Meanwhile, according to a fourth aspect of the present invention, a method of searching a text string includes: receiving a keyword; splitting the received keyword into some segments having one or more characters; and searching the keyword through the index database by comparing the relative distance of position of each segment.
In particular, the step of splitting the received keyword, removes stop words, and splits each word into some segments.
Further, the step of splitting the received keyword extracts every word and splits each word into some segments, or extracts phrase by some specific characters, and then, splits them into some segments.
Further, the step of splitting the received keyword splits the text string so that one or more characters are superimposed to each other.
In addition, the step of searching calculates the similarity on the basis of the relative distance of segments between the keyword and target string stored in the database.
The following effects can be obtained by the present invention.
According to an embodiment of the present invention, while searching a predetermined text string after creating an index database by extracting the index word for a text string to be searched, a dictionary does not need to be previously organized at the time of creating the index database, thus, an index database creation speed is increased and false extraction is minimized, thereby accurately searching the text string.
Further, it is possible to index and search neologisms, cants, various foreign words (i.e., wine list, region name, etc.) written in English language that are not registered in a dictionary. In addition, it is possible to determine whether or not a corresponding keyword is included in a file searched by setting a threshold value for a distance between search units and setting a threshold value of an entire similarity value. That is, by flexibly setting a threshold value with respect to a logical separation distance between the search units, even when a blank or a special character is provided between two search units, the file can be searched and only a file including an accurately matched word can be searched by adjusting the threshold value.

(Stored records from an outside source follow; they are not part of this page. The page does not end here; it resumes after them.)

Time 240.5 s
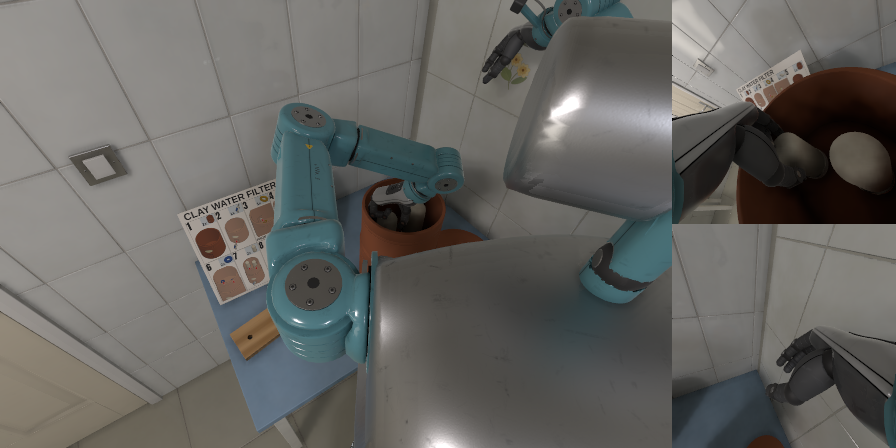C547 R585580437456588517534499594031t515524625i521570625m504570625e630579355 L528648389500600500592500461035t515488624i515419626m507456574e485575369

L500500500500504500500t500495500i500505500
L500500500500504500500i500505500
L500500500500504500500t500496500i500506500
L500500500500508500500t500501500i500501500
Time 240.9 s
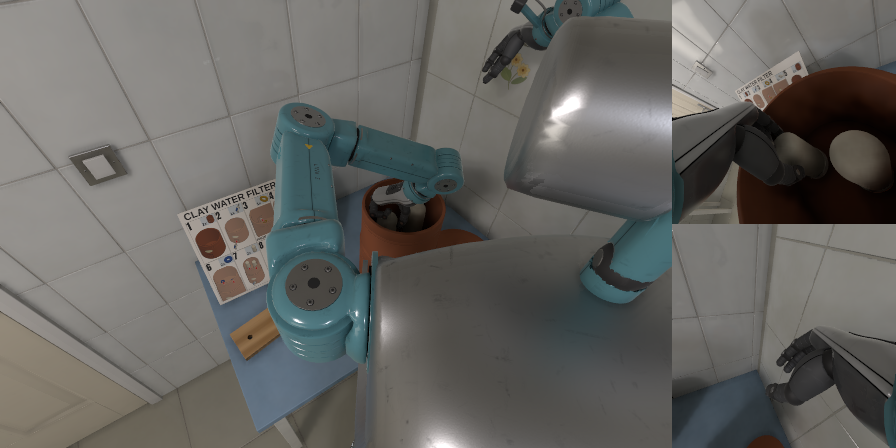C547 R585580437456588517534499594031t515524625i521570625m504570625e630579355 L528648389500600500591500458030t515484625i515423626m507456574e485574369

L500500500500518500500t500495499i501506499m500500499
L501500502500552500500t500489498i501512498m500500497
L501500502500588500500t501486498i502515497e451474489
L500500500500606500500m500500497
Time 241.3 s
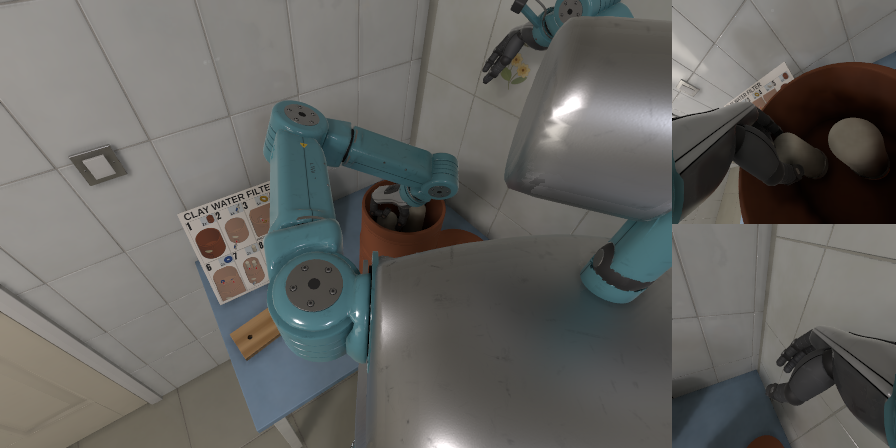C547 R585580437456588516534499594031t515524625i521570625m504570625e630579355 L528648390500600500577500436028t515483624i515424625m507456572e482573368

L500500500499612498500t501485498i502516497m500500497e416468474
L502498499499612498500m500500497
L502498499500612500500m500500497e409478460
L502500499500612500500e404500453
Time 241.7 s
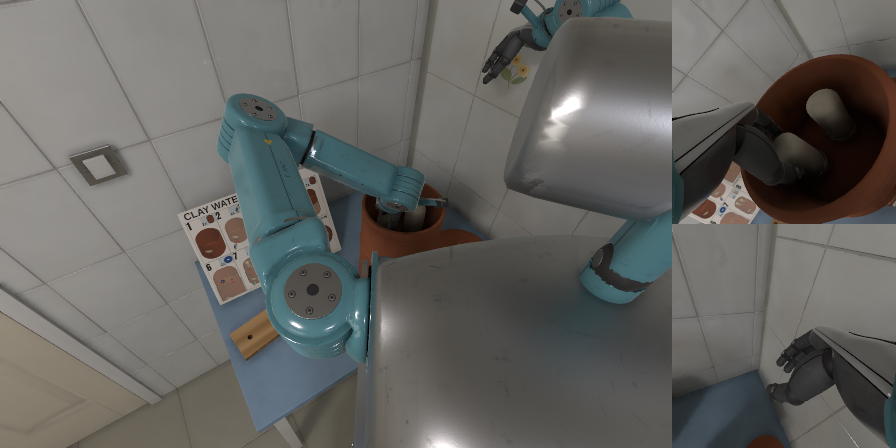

BRIEF DESCRIPTION OF THE DRAWINGS

FIG. 1 is a block diagram for specifically describing a configuration of a device of processing a text string to be searched according to an embodiment of the present invention;

FIG. 2 is an exemplary diagram for describing a process of splitting an input text string (search target text string) by the phrase unit;

FIG. 3 is an exemplary diagram for describing a process of splitting an input text string split by the phrase unit by the N-character segment in FIG. 2;

FIG. 4 is a diagram illustrating an example of a data structure for creating an index database of each text segment;

FIG. 5 is a block diagram for specifically describing a configuration of a device of searching a text string based on segmentation method according to an embodiment of the present invention;

FIG. 6 is an exemplary diagram for illustrating a position generation of a corresponding segment of a keyword in the target file to be searched when the keyword exists in the target file;

FIG. 7 is an exemplary diagram for describing a position generation of a corresponding segment of a keyword in the target file to be searched when the keyword does not exist in the target file;

FIGS. 8A and 8B are exemplary diagrams for describing a method of calculating similarity between the keyword and text in the target file using the location information of segments extracted from the keyword;

FIG. 9 is a flowchart for specifically describing a method of processing a text string to be searched according to an embodiment of the present invention; and

FIG. 10 is a flowchart for specifically describing a method of searching a target string based on segmentation method according to an embodiment of the present invention.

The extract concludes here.